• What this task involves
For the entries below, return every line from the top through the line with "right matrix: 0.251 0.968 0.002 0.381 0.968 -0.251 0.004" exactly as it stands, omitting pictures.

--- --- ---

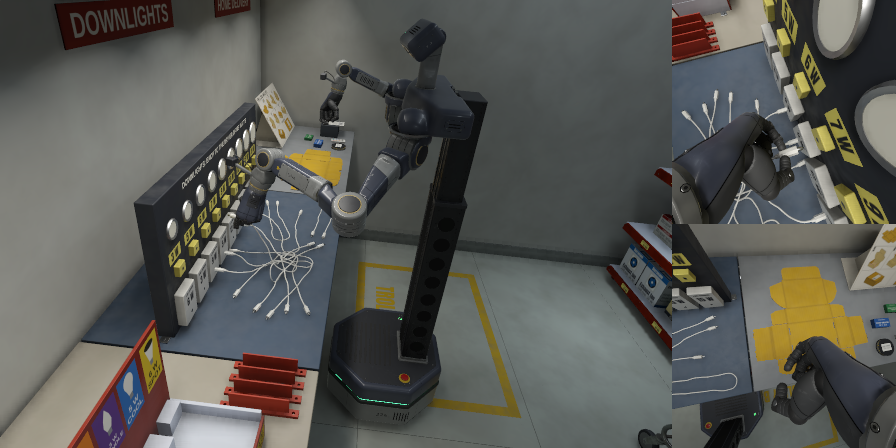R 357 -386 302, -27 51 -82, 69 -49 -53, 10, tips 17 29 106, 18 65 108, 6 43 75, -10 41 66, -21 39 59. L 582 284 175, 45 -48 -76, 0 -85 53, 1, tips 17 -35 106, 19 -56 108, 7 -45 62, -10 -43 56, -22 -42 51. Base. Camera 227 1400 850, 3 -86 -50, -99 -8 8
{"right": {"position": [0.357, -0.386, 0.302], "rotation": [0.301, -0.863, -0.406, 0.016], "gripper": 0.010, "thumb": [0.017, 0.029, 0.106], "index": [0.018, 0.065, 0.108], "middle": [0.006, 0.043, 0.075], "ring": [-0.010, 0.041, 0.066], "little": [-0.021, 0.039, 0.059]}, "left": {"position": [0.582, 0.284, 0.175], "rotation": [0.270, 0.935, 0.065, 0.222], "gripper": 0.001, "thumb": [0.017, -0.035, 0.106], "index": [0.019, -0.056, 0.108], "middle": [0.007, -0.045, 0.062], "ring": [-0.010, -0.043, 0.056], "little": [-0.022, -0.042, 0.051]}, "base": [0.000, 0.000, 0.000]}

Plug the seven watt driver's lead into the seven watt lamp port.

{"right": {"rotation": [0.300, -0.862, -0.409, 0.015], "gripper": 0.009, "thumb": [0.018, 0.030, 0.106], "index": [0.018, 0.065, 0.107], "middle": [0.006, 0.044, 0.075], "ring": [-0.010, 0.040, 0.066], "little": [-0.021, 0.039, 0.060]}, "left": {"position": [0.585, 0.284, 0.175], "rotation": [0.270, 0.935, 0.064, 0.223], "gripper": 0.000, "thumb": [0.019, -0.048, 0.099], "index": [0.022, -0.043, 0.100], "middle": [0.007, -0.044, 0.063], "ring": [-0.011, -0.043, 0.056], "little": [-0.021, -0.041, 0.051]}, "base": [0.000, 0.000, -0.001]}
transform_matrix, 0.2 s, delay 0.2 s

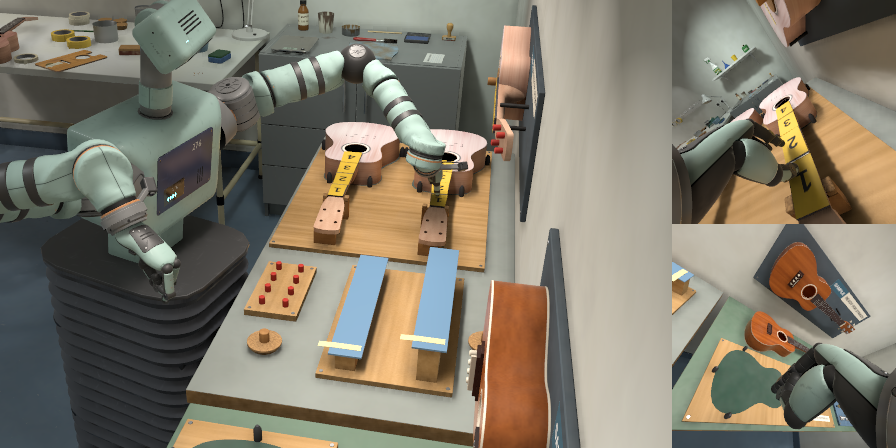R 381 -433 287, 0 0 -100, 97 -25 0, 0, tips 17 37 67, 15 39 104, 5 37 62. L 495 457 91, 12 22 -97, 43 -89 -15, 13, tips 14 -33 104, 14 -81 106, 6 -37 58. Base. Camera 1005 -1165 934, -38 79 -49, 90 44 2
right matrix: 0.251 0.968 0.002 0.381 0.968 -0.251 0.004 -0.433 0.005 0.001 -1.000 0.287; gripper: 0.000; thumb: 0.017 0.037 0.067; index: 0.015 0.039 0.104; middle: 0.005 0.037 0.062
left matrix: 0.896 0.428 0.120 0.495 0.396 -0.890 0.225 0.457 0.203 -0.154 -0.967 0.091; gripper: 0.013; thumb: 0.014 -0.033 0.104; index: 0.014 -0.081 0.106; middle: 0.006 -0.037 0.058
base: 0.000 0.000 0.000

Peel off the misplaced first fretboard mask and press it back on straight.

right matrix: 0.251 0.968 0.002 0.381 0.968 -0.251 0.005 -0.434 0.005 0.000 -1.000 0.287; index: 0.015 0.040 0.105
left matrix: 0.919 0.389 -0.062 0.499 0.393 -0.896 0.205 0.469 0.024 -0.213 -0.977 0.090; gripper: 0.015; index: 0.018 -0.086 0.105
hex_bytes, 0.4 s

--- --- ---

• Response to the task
R 357 -386 302, -27 51 -82, 69 -49 -53, 10, tips 17 29 106, 18 65 108, 6 43 75, -10 41 66, -21 39 59. L 582 284 175, 45 -48 -76, 0 -85 53, 1, tips 17 -35 106, 19 -56 108, 7 -45 62, -10 -43 56, -22 -42 51. Base. Camera 227 1400 850, 3 -86 -50, -99 -8 8
{"right": {"position": [0.357, -0.386, 0.302], "rotation": [0.301, -0.863, -0.406, 0.016], "gripper": 0.010, "thumb": [0.017, 0.029, 0.106], "index": [0.018, 0.065, 0.108], "middle": [0.006, 0.043, 0.075], "ring": [-0.010, 0.041, 0.066], "little": [-0.021, 0.039, 0.059]}, "left": {"position": [0.582, 0.284, 0.175], "rotation": [0.270, 0.935, 0.065, 0.222], "gripper": 0.001, "thumb": [0.017, -0.035, 0.106], "index": [0.019, -0.056, 0.108], "middle": [0.007, -0.045, 0.062], "ring": [-0.010, -0.043, 0.056], "little": [-0.022, -0.042, 0.051]}, "base": [0.000, 0.000, 0.000]}

Plug the seven watt driver's lead into the seven watt lamp port.

{"right": {"rotation": [0.300, -0.862, -0.409, 0.015], "gripper": 0.009, "thumb": [0.018, 0.030, 0.106], "index": [0.018, 0.065, 0.107], "middle": [0.006, 0.044, 0.075], "ring": [-0.010, 0.040, 0.066], "little": [-0.021, 0.039, 0.060]}, "left": {"position": [0.585, 0.284, 0.175], "rotation": [0.270, 0.935, 0.064, 0.223], "gripper": 0.000, "thumb": [0.019, -0.048, 0.099], "index": [0.022, -0.043, 0.100], "middle": [0.007, -0.044, 0.063], "ring": [-0.011, -0.043, 0.056], "little": [-0.021, -0.041, 0.051]}, "base": [0.000, 0.000, -0.001]}
transform_matrix, 0.2 s, delay 0.2 s

R 381 -433 287, 0 0 -100, 97 -25 0, 0, tips 17 37 67, 15 39 104, 5 37 62. L 495 457 91, 12 22 -97, 43 -89 -15, 13, tips 14 -33 104, 14 -81 106, 6 -37 58. Base. Camera 1005 -1165 934, -38 79 -49, 90 44 2
right matrix: 0.251 0.968 0.002 0.381 0.968 -0.251 0.004 -0.433 0.005 0.001 -1.000 0.287; gripper: 0.000; thumb: 0.017 0.037 0.067; index: 0.015 0.039 0.104; middle: 0.005 0.037 0.062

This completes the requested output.